A successful transition away from coal to clean energy is the central pillar of China’s strategy to achieve carbon neutrality before 2060 and keep the global 1.5˚ Celsius target within reach. China has committed to “strictly control” new coal power projects and coal consumption over the 14th Five-Year Plan (2021-2025) (FYP) period, start to phase it down during the 15th FYP (2026-2030), and “make best efforts to accelerate this work”. 

To meet these goals and to keep 1.5˚C within reach, China needs to decrease coal power generation by 25-30% over the next decade.

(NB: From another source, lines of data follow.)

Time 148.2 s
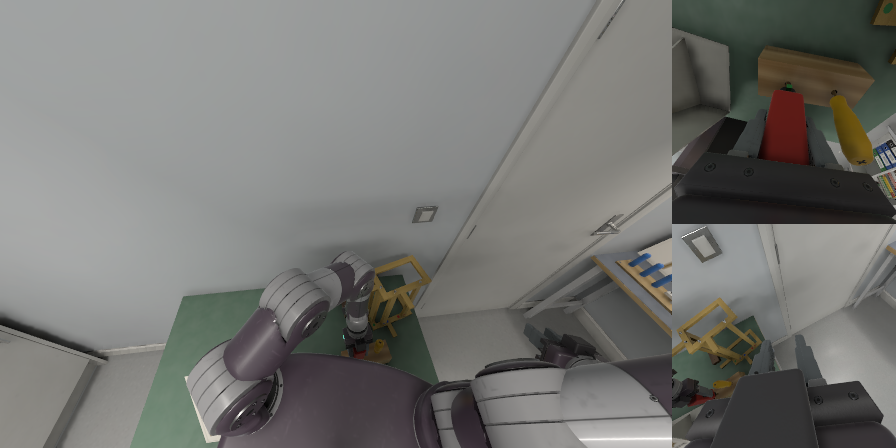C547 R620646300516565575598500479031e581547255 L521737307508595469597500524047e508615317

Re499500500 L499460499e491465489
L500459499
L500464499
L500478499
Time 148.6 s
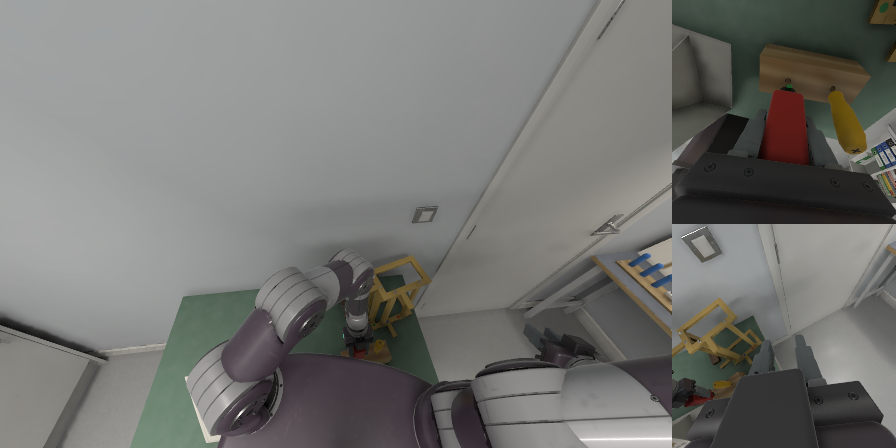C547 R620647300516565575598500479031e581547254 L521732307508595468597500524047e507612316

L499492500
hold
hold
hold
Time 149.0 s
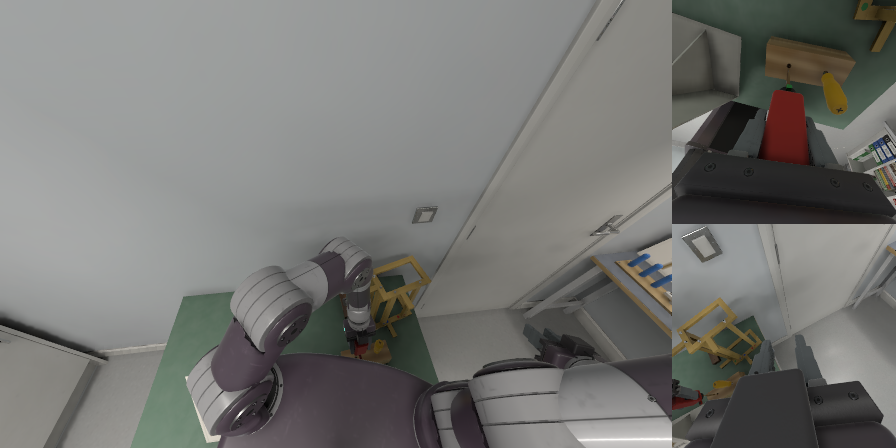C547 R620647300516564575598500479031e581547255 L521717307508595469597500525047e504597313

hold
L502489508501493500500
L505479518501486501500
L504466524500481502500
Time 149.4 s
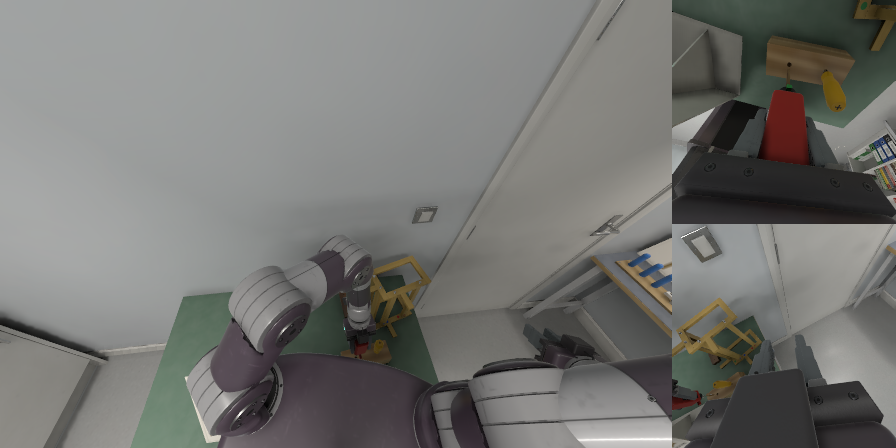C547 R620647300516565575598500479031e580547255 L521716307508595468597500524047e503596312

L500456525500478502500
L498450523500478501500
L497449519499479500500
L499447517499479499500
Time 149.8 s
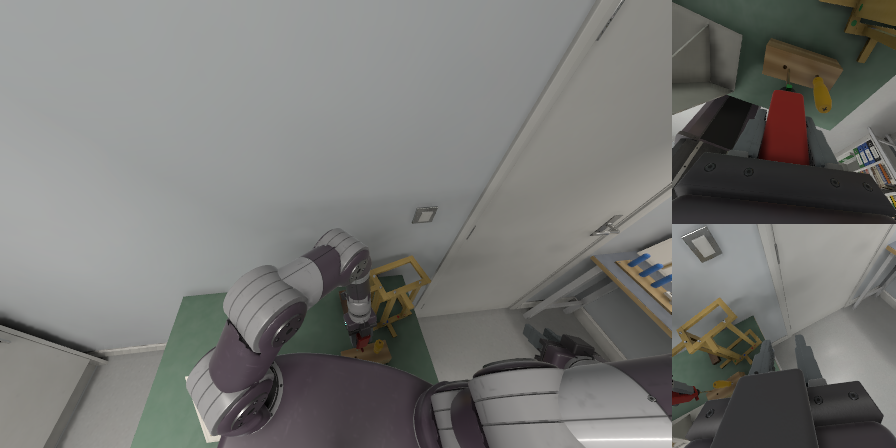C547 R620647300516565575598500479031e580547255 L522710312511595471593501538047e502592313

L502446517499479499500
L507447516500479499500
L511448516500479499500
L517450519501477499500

The framework developed in the new report—A Decade of Action: A strategic approach for a coal phase-down in China—offers policymakers clear next steps to begin the retirement of coal plants needed to reach China’s goals during the 14th and 15th Five Year Plan periods (2021-2030). 

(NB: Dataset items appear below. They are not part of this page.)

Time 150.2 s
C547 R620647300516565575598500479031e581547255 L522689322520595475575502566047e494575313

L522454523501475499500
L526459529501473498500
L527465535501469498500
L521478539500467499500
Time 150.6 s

  • By retiring a small set of poorly performing, old, small, redundant, or otherwise undesirable plants (low-hanging fruit plants), China can feasibly phase-down coal power. 
  • Rapid renewable deployment, efficiency improvements, and cross-region balancing in addition to the carefully structured and targeted near-term coal phase-down presented in this report can help China achieve a power transformation that supports both carbon neutrality and the global 1.5˚C goal.
  • This comprehensive approach allows China to maintain high-quality economic growth with improved human well-being while phasing-down coal power.
  • A total of 203 GW coal power capacity (19.4% of existing capacity) can be targeted for retirements, and with the additional cancellation of new projects at early development stages, capacity would be decreased even further to 981 GW by 2030. 
  • These retirements would achieve significant additional benefits: large reductions in carbon and air pollutant emissions; improvement in average efficiency; large water conservation benefits low risk in stranded assets; moderate and manageable job losses; and a minimal impact on the regional grid.

Recommendations:

The report results offer a way forward and provide ample reasons for this work to start within the next five years. In order for a coal phase-down strategy to become reality, additional planning on the parts of the national and subnational governments will be required. Implementation begins with the following steps from both the Chinese national and regional levels: 

  1. Conduct a plant-level review to identify an early retirement schedule and strategy, based on the report findings.
  2. Analyze the renewable energy, grid, storage and transmission investment and fiscal planning to fund these investments and to replace any lost tax revenues.
  3. Building on the estimates provided here, evaluate the job losses and their composition at the county level and provide dedicated fiscal and capacity-building support for actions such as job training for impacted workers.